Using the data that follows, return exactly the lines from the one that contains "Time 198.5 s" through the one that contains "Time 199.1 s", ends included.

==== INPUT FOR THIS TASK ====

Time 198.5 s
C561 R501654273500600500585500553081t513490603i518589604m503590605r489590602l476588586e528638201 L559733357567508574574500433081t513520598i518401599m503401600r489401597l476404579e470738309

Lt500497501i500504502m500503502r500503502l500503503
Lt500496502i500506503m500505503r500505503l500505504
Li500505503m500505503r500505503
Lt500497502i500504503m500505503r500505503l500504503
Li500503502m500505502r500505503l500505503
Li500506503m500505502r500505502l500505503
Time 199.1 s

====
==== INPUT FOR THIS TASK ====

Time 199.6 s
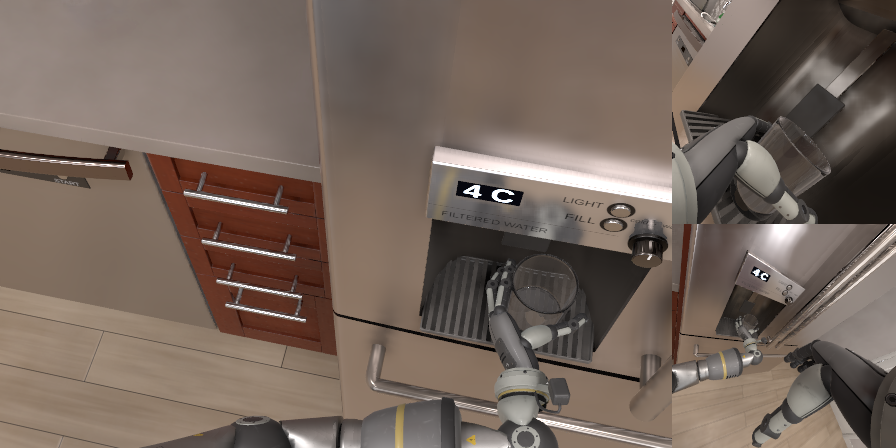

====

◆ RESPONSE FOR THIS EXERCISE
Time 198.5 s
C561 R501654273500600500585500553081t513490603i518589604m503590605r489590602l476588586e528638201 L559733357567508574574500433081t513520598i518401599m503401600r489401597l476404579e470738309

Lt500497501i500504502m500503502r500503502l500503503
Lt500496502i500506503m500505503r500505503l500505504
Li500505503m500505503r500505503
Lt500497502i500504503m500505503r500505503l500504503
Li500503502m500505502r500505503l500505503
Li500506503m500505502r500505502l500505503
Time 199.1 s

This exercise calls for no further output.